La data in occasione del festival Roma Brucia 2017 aveva dunque un valore particolare, perché era un po’ un “ripassa dal via”, utile per vedere cosa hanno costruito i due cantori – continuando la metafora – nel loro personale monopoli.

E la risposta di Roma è stata che Carl e Franco hanno costruito qualcosa di veramente bello. Bello e duraturo.

Perché, innanzitutto, l’Ex Dogana poco prima delle 23.00 era già gremita.

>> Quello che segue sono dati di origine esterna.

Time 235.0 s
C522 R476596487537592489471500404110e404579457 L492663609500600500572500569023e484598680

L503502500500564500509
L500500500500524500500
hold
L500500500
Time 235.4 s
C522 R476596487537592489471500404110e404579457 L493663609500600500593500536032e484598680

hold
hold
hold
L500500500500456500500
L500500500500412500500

Certo, merito del bel programma precedente del festival, ma anche l’ingresso aveva ancora una fila lunghissima, segno allo stesso tempo che in molti accorrevano lì esclusivamente per il main event della serata.

Per questa ragione, non pochi fan si sono persi i primi momenti del concerto, che puntuale come un orologio svizzero è iniziato alle 23.00.

Il palco era pieno di strumenti, perché i due romani ci hanno insegnato che per loro il live è un’attività parallela rispetto al lavoro in studio.

Chitarre, basso, batteria, sax, tutto suonato dal vivo e tutto riarrangiato rispetto alle polaroid del disco. Cambiano anche il fraseggio, le tonalità; insomma, il tutto ha una parvenza più “analogica”, più indie rock. Ma resta l’autotune (soprattutto nei vocalizzi di Carl) che mandava le voci un po’ pellaria nello spiazzo dell’Ex Dogana – un posto poco noto per una buona acustica.

Voci che Carl e Franco palleggiavano tra di loro come i bicchieri di birra e come le migliaia di quelle del pubblico.

Sono partiti con Solo guai, la polaroid numero uno, seguita poi da Lucky Strike.

La cosa che subito balzava alle orecchie era che tutti cantavano, tutti conoscevano i testi a memoria senza esitare.

Voci svariate, segno di una fan base eterogenea di ragazzi e ragazze, di età differenti, ed infatti il pubblico era proprio così, vario, ma unito dai testi delle canzoni di Carl e Franco che evidentemente toccano tasti, gusti e sensibilità diverse.

Entrambi non mancavano mai di esaltare la Love Gang tutta (prima di loro si erano esibiti Ketama 126 e Pretty Solero), dialogavano col pubblico, incitavano a fare caciara.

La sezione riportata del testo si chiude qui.